KOREA!
It's like I never left. I can't believe it's been a year -- more than a year, as my Great Aunt tells me (she remembers to the day when I left last year: Aug. 17) -- since I've been here.
I got home late on Monday night, spent Tuesday lounging around in pajamas with grandmother during the day and then around some relatives at night, and have been loving it all: the gorging on homemade Korean food, the cheerfulness -- both wordless and chatty -- of my relatives, the fierce hug from my great aunt when she finally got home from the patch of country her family owns and on which they plant potatoes and peppers and garlic and sesame every year, the shifting back into Korean language, the memories of all the things I found annoying and endearing about this country. The motherland.
As much as any place can be, this is home.
I spent most of today at the hospital, getting routine checkups at the eye doctor and getting my fix of Accutane from the dermatologist, who suggested I try something less drastic since my skin looked all right. I must have looked pretty desperate, because she gave me the Accutane prescription anyway, with the gentle suggestion again that I try something less on the order of nuclear blast and more on the order of controlled rounds of fire the next time. In the middle somewhere, I also had lunch with my grandmother, who goes to the hospital most days to escape the heat and to do her rehab exercises (she had back surgery last year).

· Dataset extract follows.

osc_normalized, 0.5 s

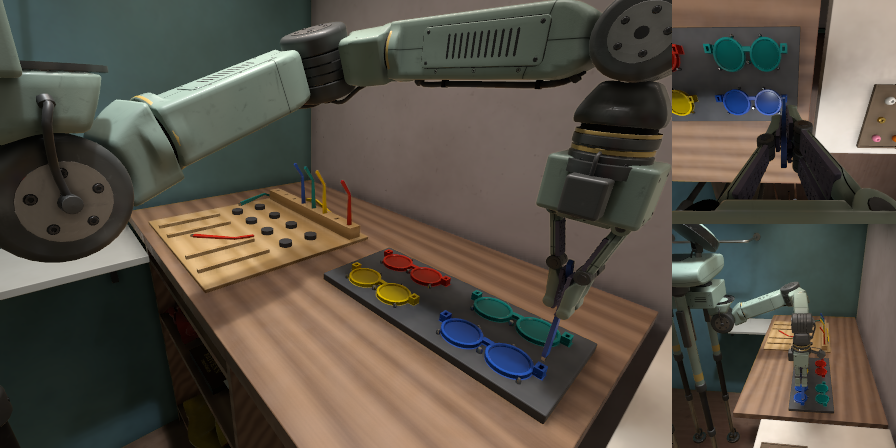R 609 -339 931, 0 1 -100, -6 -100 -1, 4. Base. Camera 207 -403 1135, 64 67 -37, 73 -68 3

My dad didn't go with me to these appointments, so I relied on my grandmother a bit and the nice folks at the International Clinic, who remembered me from last year. It's funny, but I wasn't as nervous as I would have been last year, going by myself to see the doctors and stuff. One might argue that I shouldn't have ever been nervous, since the doctors all know a fair bit of English, especially at this huge hospital, but I would be anxious last year, and I wasn't too much so today. I'm less afraid of saying I don't understand. And I'm less afraid in general, I think. Perhaps this nerve-wracking year at school? Perhaps this nerve-wracking summer with Destroyer Supe? Or perhaps the lessons of those two years in Korea needed some time to mellow and mature, and are just now coming to fore?

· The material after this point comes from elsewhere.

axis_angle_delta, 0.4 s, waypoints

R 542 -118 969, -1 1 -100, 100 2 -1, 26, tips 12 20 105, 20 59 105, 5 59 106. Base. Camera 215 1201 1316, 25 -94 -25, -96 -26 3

The nice ladies at the International Clinic gasped when they saw me, and said: "You were like a baby last year, and now you look so mature!" I guess I have aged a bit this last year, then. Hee.
I was pretty pooped during the middle of the afternoon, as jet lag hit me, but I did have a dinner date with someone from my old office, so I went to meet her and was very glad I did. She reminds me of Charm -- both are so resilient in the face of adversity, and I so admire them for it, even as I pray for them, in my nondenominational, non-Christian way.
Tomorrow, I meet one friend for lunch, and then KB for dinner. Yes, KB! For whom I had that bout of swoon-dom last year. It'll be interesting to see him again.
Oooo, and I impulse-bought a pair of shoes already: green sandal-y things. For $6.81. I love this country.
It's raining like the dickens outside. It was very nice all yesterday, and I spent almost all of it inside. And today, it pours, and I had to be outside. But it's better than the heart-stopping heat of Tokyo.